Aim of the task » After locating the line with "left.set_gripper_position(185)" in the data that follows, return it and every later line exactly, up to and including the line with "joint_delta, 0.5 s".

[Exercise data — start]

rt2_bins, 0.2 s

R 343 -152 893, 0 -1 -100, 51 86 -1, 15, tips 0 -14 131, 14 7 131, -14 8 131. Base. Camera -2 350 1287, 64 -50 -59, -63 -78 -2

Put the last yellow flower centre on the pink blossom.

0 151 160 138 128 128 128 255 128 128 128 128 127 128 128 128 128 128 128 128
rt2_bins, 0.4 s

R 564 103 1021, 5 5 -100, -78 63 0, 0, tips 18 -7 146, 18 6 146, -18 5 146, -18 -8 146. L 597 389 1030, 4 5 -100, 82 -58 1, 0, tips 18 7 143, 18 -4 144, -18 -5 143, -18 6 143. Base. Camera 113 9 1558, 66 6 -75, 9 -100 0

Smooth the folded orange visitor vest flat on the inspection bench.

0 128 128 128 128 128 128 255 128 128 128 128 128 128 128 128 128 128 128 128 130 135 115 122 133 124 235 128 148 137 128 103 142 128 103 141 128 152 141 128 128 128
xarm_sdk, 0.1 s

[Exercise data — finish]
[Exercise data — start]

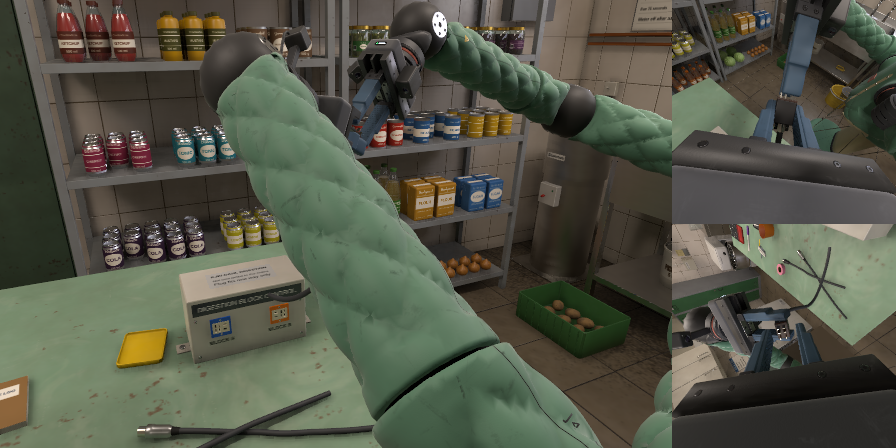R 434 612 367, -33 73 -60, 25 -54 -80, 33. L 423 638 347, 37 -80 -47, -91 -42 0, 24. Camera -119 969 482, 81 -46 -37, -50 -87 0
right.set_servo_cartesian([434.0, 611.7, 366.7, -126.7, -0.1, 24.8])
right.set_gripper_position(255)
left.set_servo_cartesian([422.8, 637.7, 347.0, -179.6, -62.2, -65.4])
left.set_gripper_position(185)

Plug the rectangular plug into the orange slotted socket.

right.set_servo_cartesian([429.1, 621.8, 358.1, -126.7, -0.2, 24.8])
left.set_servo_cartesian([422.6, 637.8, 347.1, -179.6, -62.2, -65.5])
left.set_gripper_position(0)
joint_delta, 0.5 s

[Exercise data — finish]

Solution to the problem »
left.set_gripper_position(185)

Plug the rectangular plug into the orange slotted socket.

right.set_servo_cartesian([429.1, 621.8, 358.1, -126.7, -0.2, 24.8])
left.set_servo_cartesian([422.6, 637.8, 347.1, -179.6, -62.2, -65.5])
left.set_gripper_position(0)
joint_delta, 0.5 s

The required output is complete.